We identified a cohort of infants with uncontrolled asthma and receiving ≥2 consecutive dispensations of any respiratory drug (R03 ATC classification) during a 6-month period. Uncontrolled asthma was identified either from exacerbations or from markers of acute loss of asthma control; date of occurrence of an event (exacerbation and/or acute loss of asthma control) was defined as index date. The study groups comprised infants receiving MTL-4 +/− ICS (MTL-4 group) or ICS without MTL-4 (ICS group) at index date. These two groups were matched on gender, age, quarter of index date, therapy before index date, past asthma-related hospitalization (ever), and were followed for 6 months. The outcome was the rate of infants with uncontrolled asthma, defined as above.
This pilot cohort study included 1,149 infants with asthma (mean age 14.1 months, 64% boys). Of these, 51 and 768 were assigned to the MTL-4 and ICS groups, respectively. Uncontrolled asthma occurred in 78.8% and 78.4% of infants in these groups, respectively (oral corticosteroids were dispensed to 49% and 61%, respectively). Assessment of uncontrolled asthma, exposure to MTL-4 and ICS, and occurrence of outcomes were achieved. For the development of matching criteria, we defined a new marker of severity (therapeutic typologies).
These data support the feasibility of the final project, to be conducted on claims data from the whole French population. We also showed that, with appropriate methodology and by using valid criteria, French claims data are an adequate resource for conducting comparative effectiveness studies in pediatric asthma. Finally, the algorithm used to identify infants with asthma could be applied to other studies using claims data.
Asthma is a common disease in childhood. In the European Union, it was estimated that 7% of children and adolescents have self-reported asthma and 12% wheezing . Montelukast 4 mg (MTL-4) is an add-on therapy for young asthmatic children. MTL-4 was approved in March 2010 for use in children aged 6 months to 5 years with mild to moderate persistent asthma, insufficiently controlled with inhaled corticosteroids potentially associated with short acting beta agonists .
Regular therapy with inhaled corticosteroids (ICS) or leukotriene-receptor antagonists (LTRA) is effective in reducing asthma exacerbations in adults and children [3-6]. International guidelines recommend ICS as preferred controller medication in children with asthma, with LTRA as an alternative option [7-10]. This recommendation was based on a 2004 Cochrane Review of 27 trials including adults or children that reported a 65% higher risk of exacerbations requiring systemic steroids in patients treated with LTRA compared to those treated with ICS . These trials entailed rigorous drug prescribing and closely monitored subjects, resulting in more regular drug use than is observed in clinical practice. In contrast, drug claims studies have revealed that similar or better health outcomes were obtained with LTRA compared to ICS, raising uncertainty as to the relative effectiveness of ICS versus LTRA in real-life practice [12,13].

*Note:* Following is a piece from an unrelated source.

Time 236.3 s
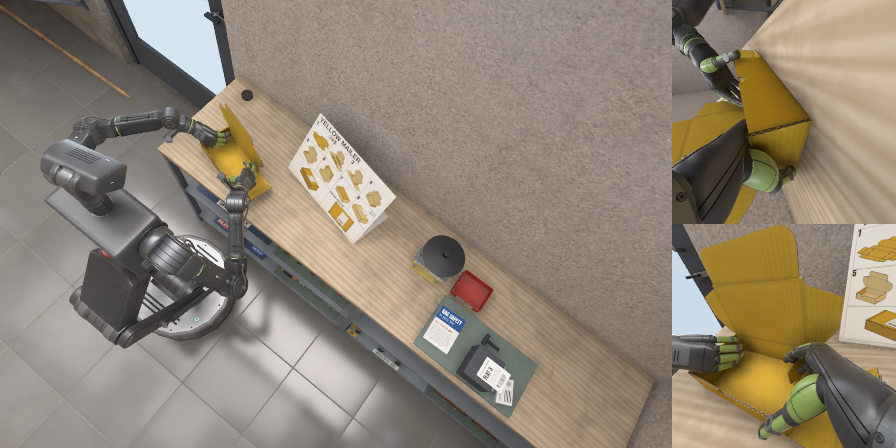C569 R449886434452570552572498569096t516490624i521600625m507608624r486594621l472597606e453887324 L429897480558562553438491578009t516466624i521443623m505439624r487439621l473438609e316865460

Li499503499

Pharmacoepidemiological studies using administrative healthcare databases are a powerful means of assessing drug use and effects in clinical practice. National French claims data (Système National d’Information Inter-Régimes de l’Assurance Maladie, SNIIR-AM) record exhaustive reimbursed medical resource utilization, including related costs, for the overwhelming majority of the French population, i.e. 86% of 65.4 million people. However, due to the recent opening of SNIIR-AM data for effectiveness research, and the complex structure of this resource, the feasibility of our final project (which is to compare the effectiveness of MTL-4 vs. ICS on health outcomes of infants with mild to moderate uncontrolled asthma) was first tested here using a 1/97th sample of the full data set (Echantillon Généraliste de Bénéficiaires, EGB) .

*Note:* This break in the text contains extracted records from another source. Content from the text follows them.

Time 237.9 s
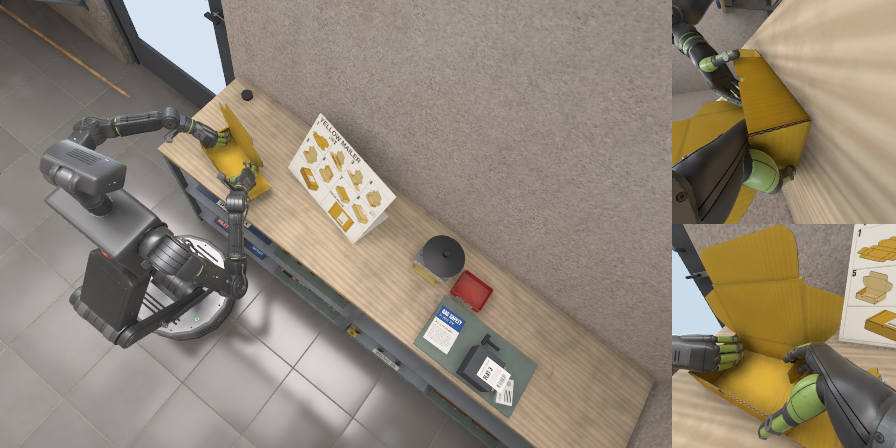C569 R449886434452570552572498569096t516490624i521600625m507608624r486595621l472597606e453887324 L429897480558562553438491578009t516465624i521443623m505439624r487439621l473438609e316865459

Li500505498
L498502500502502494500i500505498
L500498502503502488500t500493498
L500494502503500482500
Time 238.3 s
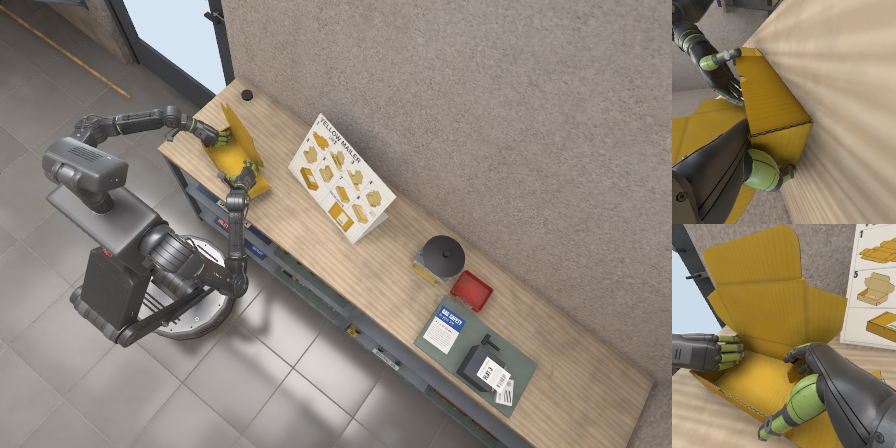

The questions addressed by the EGB feasibility study included the identification of infants with asthma and the extent of MTL-4 and ICS use (to assess the statistical power for group comparison). We also verified the occurrence of outcomes (acute loss of asthma control and exacerbations) and the feasibility of matching according to predefined criteria.
SNIIR-AM records exhaustive medical resource utilization of the population covered by the national health insurance scheme, including hospital activity and expenditure data (Programme Médicalisé des Systèmes d’Information, PMSI). The EGB is a 1/97th representative random sample of the SNIIR-AM. It includes information on long-term disease status (LTD status) that allows severe patients to receive therapy without advancing payment. The EGB also contains information on free-access-to-care status (CMU-C) that enables patients of low socioeconomic status to receive free medical care. In the absence of diagnoses (except for hospitalizations or LTD status), French claims data usually require the use of proxies to identify asthma and outcomes criteria.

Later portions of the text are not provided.